6.2 Legal Aid and Administration

6.2.1 Legal Aid

6.2.1.1. Review the criminal Legal Aid market and ensure there are no further savings without an impact assessment as to the viability of a competitive and diverse market of Legal Aid providers.

6.2.1.2. Reduce pressure on the criminal Legal Aid budget by requiring company directors to take out insurance against prosecution for fraud and permitting the use of restrained assets to pay reasonable legal bills. 

6.2.1.3. Carry out an immediate review of civil Legal Aid, judicial review and court fees, in consultation with the judiciary, to ensure Legal Aid is available to all those who need it, that those of modest means can bring applications for judicial review of allegedly unlawful government action and that court and tribunal fees will not put justice beyond the reach of those who seek it. 

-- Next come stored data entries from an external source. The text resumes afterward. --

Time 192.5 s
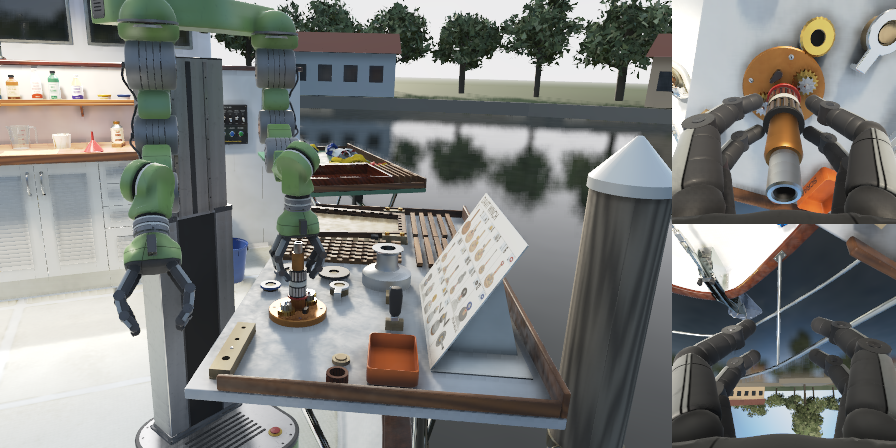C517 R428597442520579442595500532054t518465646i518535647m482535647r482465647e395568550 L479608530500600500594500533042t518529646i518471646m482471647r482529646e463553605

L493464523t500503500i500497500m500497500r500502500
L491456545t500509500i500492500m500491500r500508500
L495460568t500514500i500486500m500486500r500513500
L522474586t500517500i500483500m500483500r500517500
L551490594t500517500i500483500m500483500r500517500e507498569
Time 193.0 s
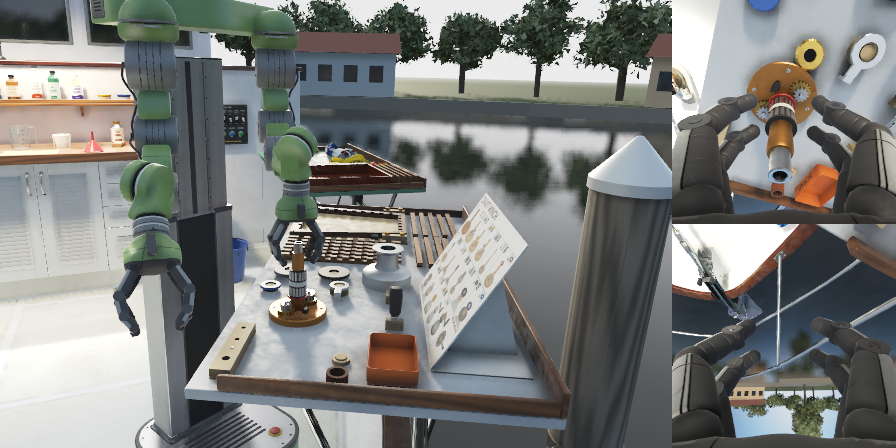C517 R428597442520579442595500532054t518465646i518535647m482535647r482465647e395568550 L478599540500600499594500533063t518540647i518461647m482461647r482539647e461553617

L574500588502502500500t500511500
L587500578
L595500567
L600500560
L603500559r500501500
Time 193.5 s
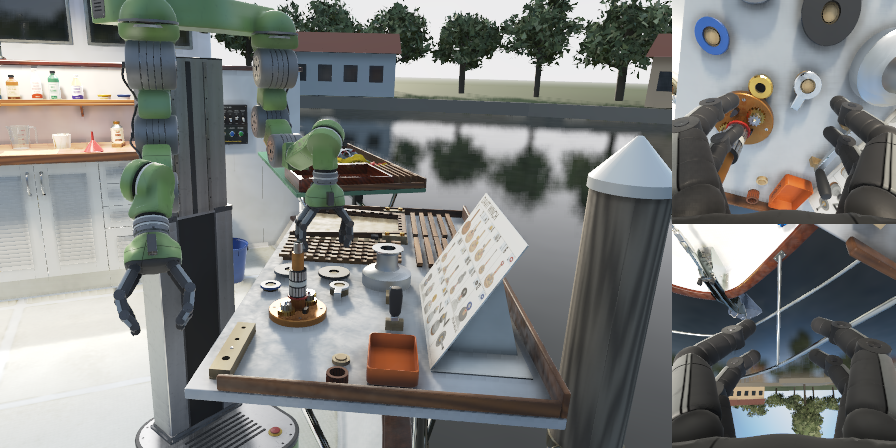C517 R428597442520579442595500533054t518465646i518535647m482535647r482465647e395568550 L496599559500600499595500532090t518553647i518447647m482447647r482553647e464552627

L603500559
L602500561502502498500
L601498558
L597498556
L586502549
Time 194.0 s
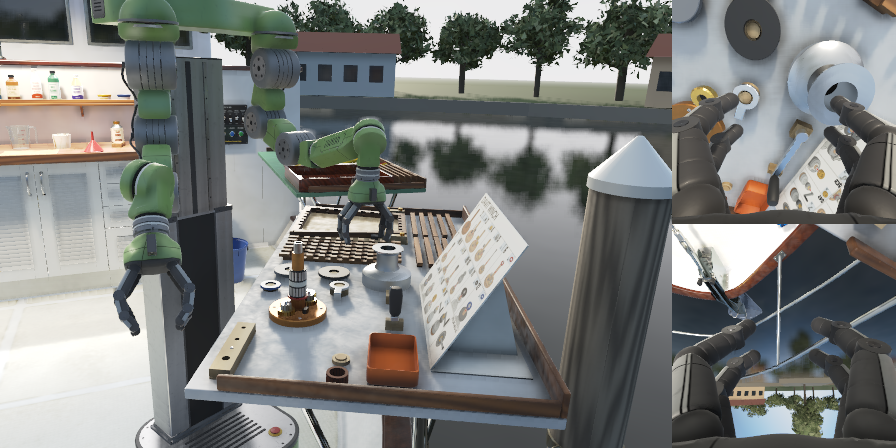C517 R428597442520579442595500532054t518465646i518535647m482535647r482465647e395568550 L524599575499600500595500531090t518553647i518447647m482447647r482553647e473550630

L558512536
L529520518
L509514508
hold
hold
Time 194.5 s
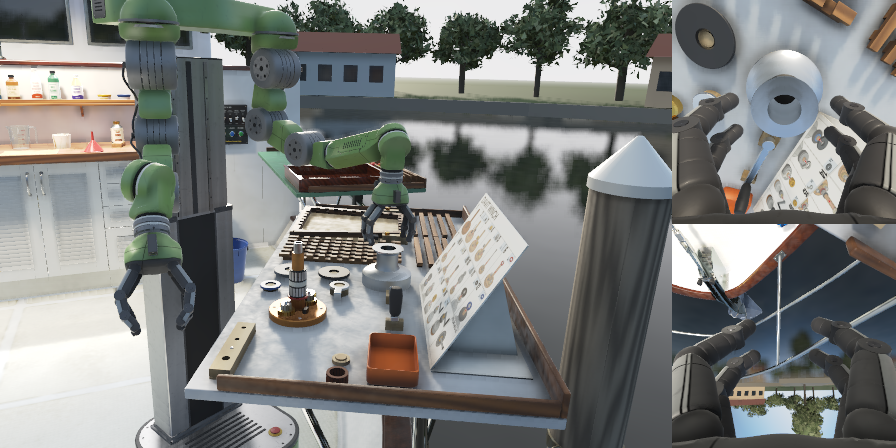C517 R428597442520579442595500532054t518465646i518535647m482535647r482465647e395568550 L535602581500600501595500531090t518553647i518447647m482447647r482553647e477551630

6.2.2. Legal Administration

6.2.2.1.  Retain access to recoverable success fees and insurance premiums in asbestosis claims and where an individual is suing the police; and also for both claimant and defendant in publication and data protection claims, except where one party is significantly better resourced than the other.

6.2.2.2.  Promote the use of alternative buildings for magistrates’ courts and local dispute resolution programmes like Community Justice Panels to bring justice back into the community.

6.2.2.3.  Take big money out of politics by capping donations to political parties at £10,000 per person each year, and introducing wider reforms to party funding along the lines of the 2011 report of the Committee on Standards in Public Life, funded from savings from existing government spending on politics.